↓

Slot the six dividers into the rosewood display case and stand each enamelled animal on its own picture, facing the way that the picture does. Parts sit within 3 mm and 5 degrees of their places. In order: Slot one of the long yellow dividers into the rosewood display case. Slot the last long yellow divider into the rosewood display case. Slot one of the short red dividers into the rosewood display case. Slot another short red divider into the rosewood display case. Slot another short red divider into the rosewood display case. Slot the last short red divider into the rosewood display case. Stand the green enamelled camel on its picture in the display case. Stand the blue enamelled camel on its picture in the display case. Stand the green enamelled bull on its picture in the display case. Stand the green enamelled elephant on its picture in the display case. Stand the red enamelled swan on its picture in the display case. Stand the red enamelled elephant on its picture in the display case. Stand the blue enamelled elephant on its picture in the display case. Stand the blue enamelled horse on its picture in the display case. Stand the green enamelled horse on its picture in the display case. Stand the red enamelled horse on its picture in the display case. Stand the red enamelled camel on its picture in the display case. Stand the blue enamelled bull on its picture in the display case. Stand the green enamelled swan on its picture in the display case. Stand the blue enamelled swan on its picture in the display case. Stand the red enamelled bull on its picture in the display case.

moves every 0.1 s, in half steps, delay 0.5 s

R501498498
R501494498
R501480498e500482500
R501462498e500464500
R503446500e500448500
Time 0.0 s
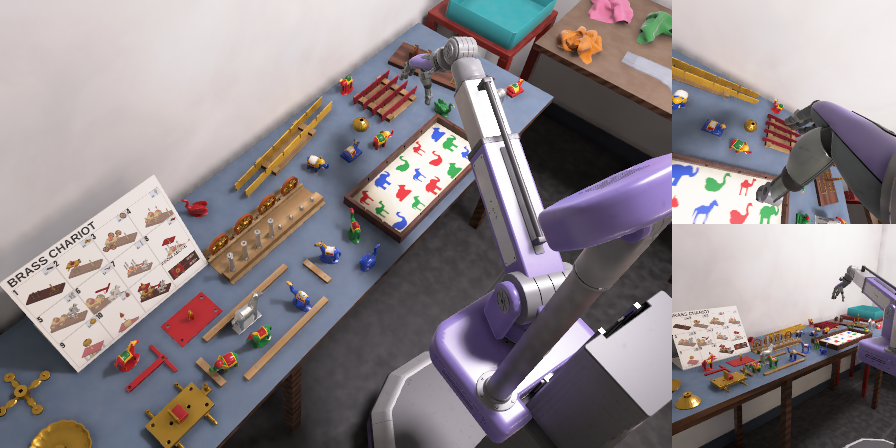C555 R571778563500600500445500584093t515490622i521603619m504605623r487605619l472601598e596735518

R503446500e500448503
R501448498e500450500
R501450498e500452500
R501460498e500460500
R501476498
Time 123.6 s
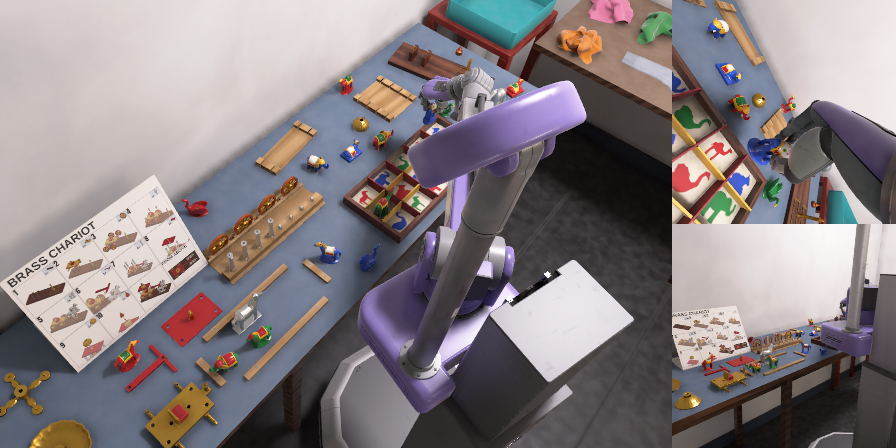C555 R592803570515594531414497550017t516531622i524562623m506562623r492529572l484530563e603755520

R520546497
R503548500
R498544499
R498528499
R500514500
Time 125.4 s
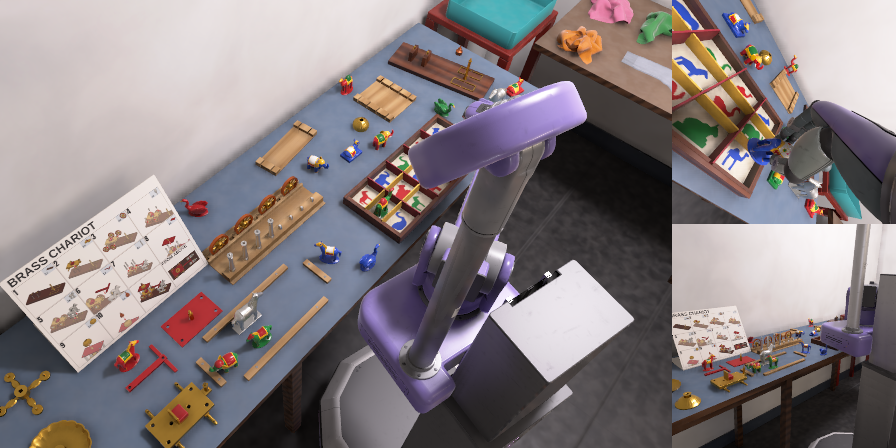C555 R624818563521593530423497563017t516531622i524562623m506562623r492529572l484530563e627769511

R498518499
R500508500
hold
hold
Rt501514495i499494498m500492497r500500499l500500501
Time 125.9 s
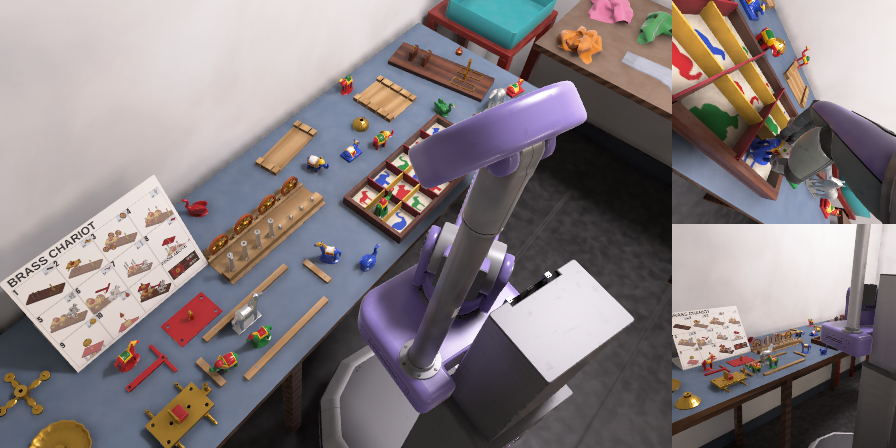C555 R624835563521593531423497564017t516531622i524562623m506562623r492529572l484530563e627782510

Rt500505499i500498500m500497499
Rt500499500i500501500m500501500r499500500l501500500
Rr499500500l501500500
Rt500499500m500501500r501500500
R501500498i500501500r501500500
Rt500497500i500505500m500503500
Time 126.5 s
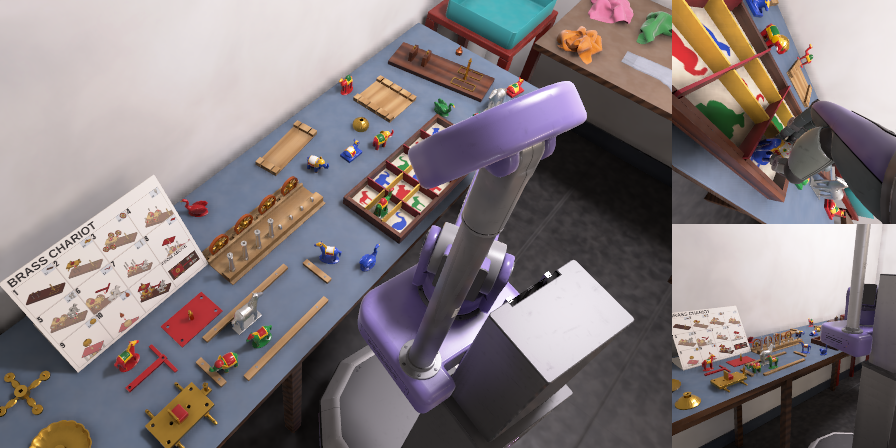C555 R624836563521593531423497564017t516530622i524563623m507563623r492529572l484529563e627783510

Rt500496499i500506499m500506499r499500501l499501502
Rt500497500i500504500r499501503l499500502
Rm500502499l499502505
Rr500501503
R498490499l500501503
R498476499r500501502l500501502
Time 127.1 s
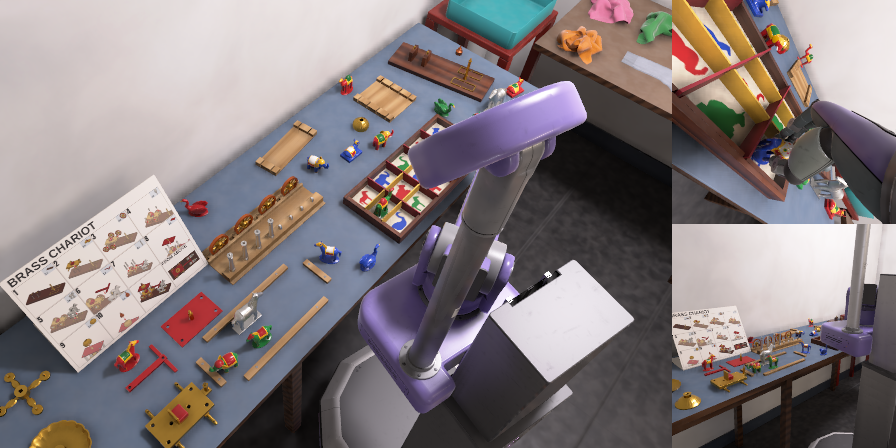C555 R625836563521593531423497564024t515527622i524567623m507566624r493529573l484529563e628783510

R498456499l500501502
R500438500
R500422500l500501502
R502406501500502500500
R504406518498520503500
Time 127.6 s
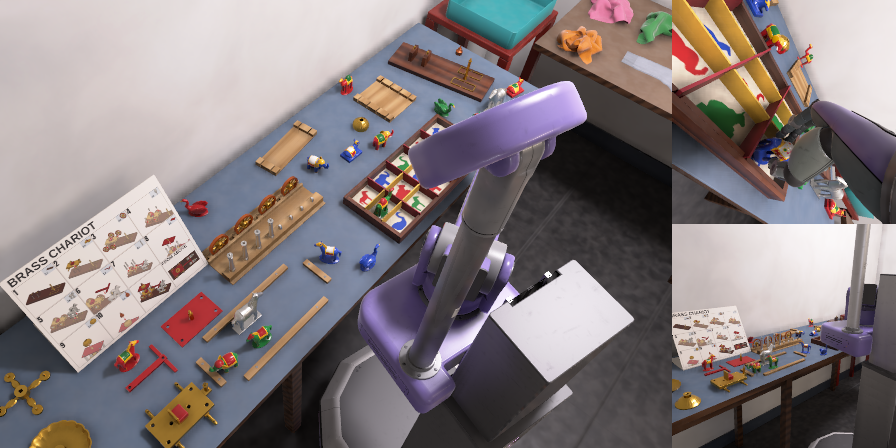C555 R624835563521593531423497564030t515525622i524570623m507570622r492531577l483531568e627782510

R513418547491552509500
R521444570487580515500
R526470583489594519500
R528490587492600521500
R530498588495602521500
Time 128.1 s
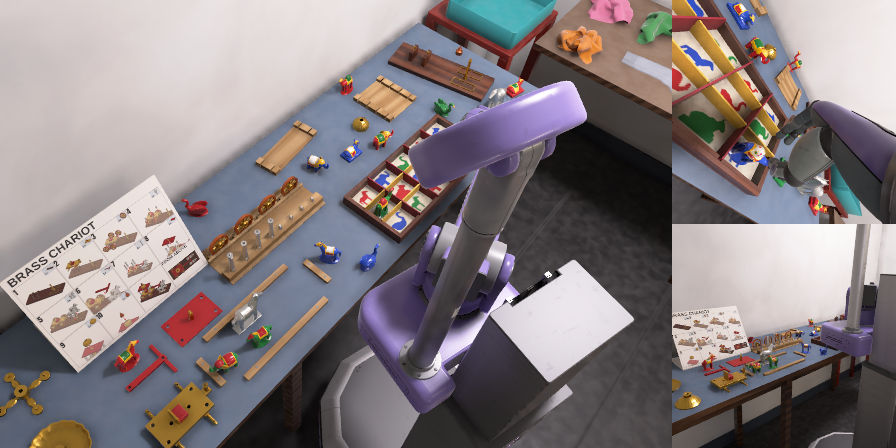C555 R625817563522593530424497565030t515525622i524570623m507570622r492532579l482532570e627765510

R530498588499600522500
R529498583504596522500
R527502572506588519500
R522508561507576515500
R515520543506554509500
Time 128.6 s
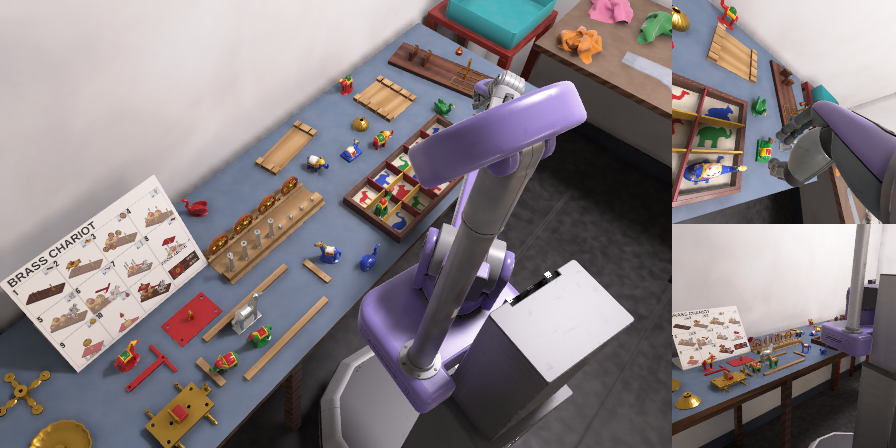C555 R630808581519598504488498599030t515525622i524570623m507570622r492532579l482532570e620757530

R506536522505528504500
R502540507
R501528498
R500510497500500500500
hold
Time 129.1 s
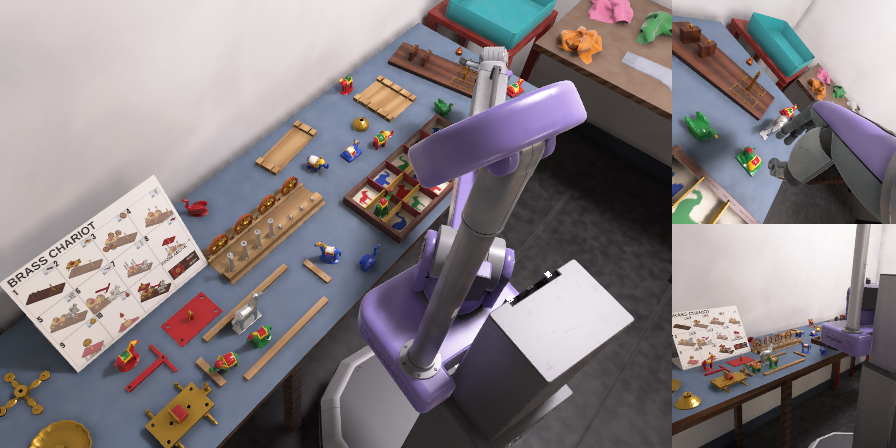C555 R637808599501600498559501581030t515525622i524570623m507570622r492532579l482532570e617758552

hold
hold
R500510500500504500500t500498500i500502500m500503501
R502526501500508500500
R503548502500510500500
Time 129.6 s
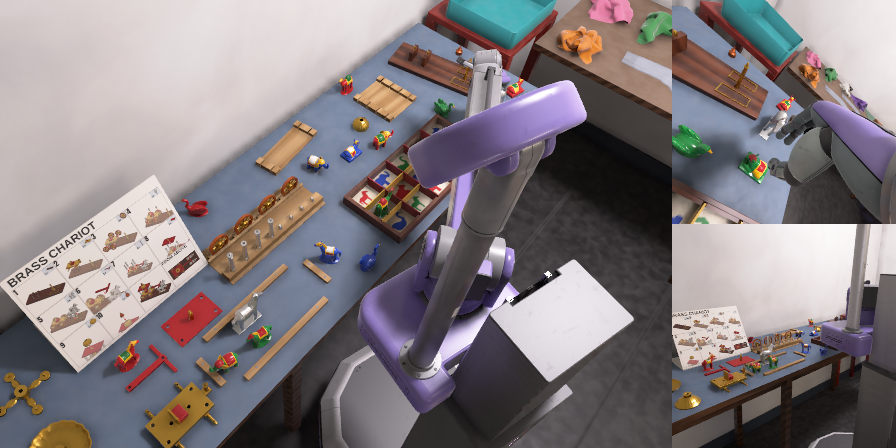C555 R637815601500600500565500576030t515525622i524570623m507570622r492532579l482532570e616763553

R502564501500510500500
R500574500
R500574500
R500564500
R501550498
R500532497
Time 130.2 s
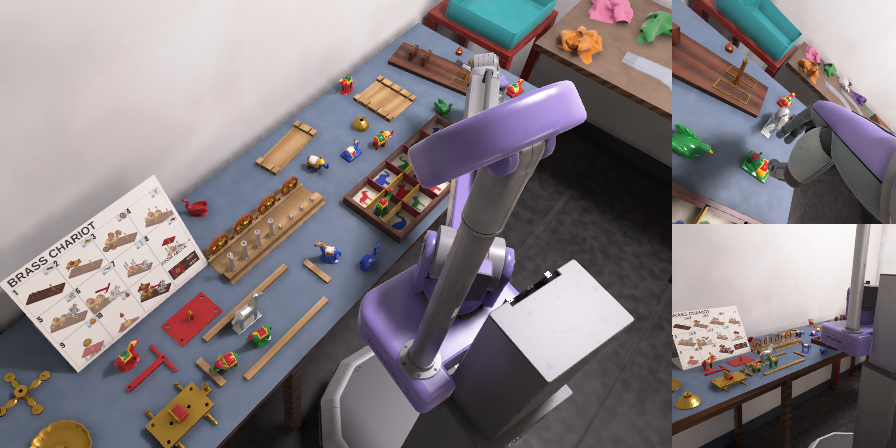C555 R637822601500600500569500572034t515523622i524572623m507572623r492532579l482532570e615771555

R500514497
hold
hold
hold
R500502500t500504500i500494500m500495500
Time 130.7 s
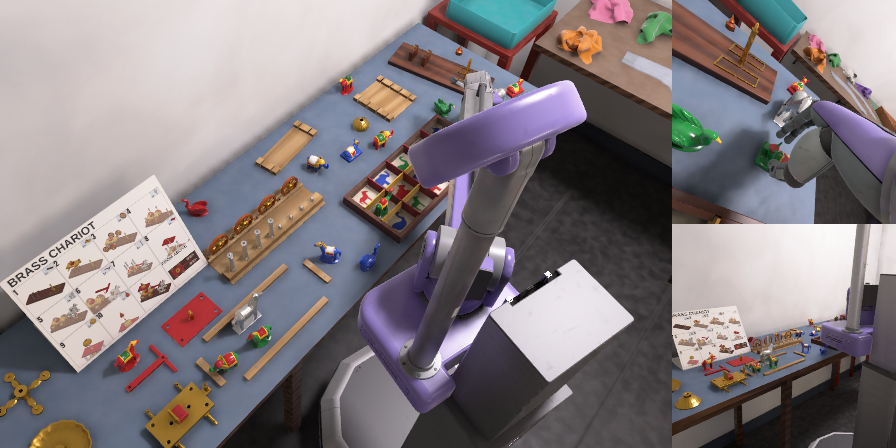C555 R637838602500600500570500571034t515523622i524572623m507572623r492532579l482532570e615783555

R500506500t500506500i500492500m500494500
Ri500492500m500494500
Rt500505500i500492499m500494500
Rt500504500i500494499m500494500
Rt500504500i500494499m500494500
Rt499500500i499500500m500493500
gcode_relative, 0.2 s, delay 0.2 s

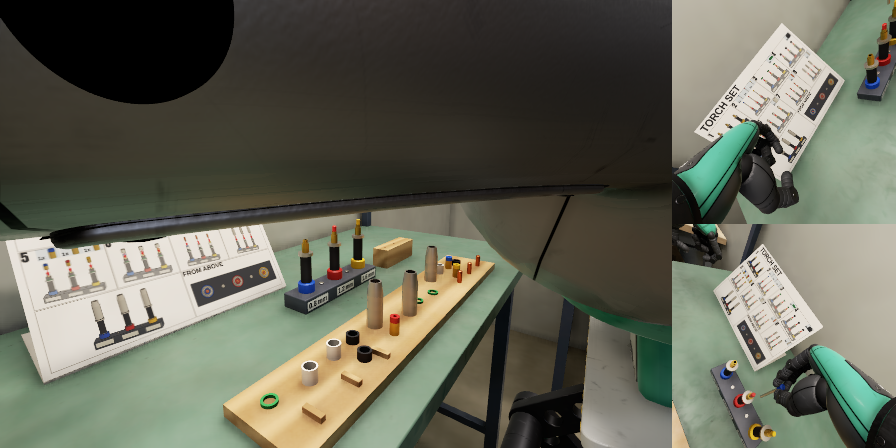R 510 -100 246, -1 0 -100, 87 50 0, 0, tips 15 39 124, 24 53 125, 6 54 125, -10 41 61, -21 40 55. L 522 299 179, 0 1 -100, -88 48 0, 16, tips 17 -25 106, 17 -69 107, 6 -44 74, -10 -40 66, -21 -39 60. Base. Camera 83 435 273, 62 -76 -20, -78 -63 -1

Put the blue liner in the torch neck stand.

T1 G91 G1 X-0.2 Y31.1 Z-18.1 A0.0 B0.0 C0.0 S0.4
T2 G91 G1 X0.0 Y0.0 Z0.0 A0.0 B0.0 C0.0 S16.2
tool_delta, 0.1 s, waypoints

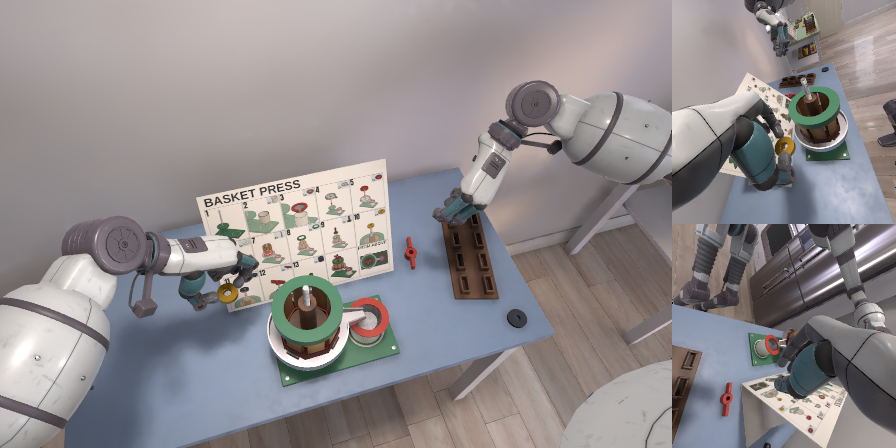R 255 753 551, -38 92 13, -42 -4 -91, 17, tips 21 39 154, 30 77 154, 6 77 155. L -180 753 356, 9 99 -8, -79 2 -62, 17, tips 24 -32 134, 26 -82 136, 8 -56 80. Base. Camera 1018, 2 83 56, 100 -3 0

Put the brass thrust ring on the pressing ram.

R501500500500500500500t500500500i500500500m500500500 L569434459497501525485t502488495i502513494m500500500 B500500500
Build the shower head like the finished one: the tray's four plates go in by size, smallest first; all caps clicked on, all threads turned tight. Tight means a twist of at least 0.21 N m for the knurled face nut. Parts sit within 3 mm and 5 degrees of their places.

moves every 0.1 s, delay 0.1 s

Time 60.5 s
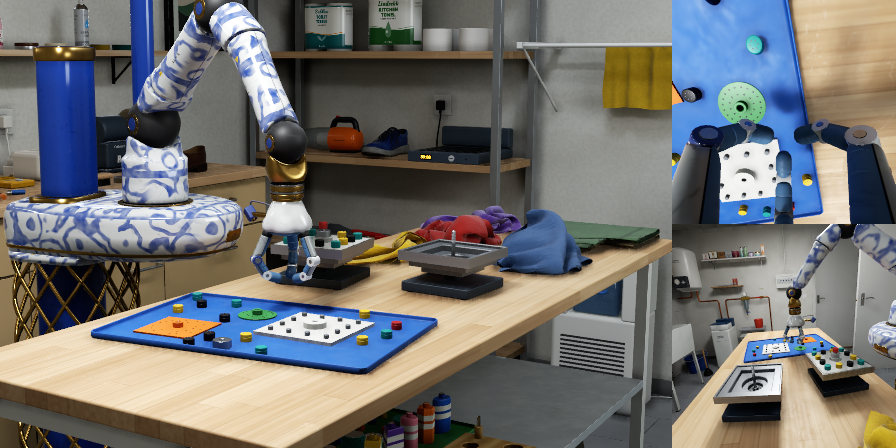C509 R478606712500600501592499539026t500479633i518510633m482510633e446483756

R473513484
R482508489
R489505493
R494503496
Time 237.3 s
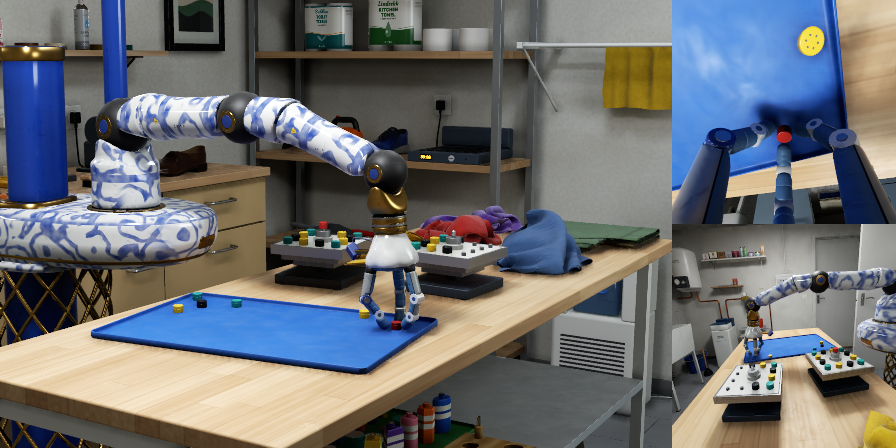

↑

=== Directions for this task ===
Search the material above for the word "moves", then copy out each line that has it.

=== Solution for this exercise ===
moves every 0.1 s, in half steps, delay 0.5 s
moves every 0.1 s, delay 0.1 s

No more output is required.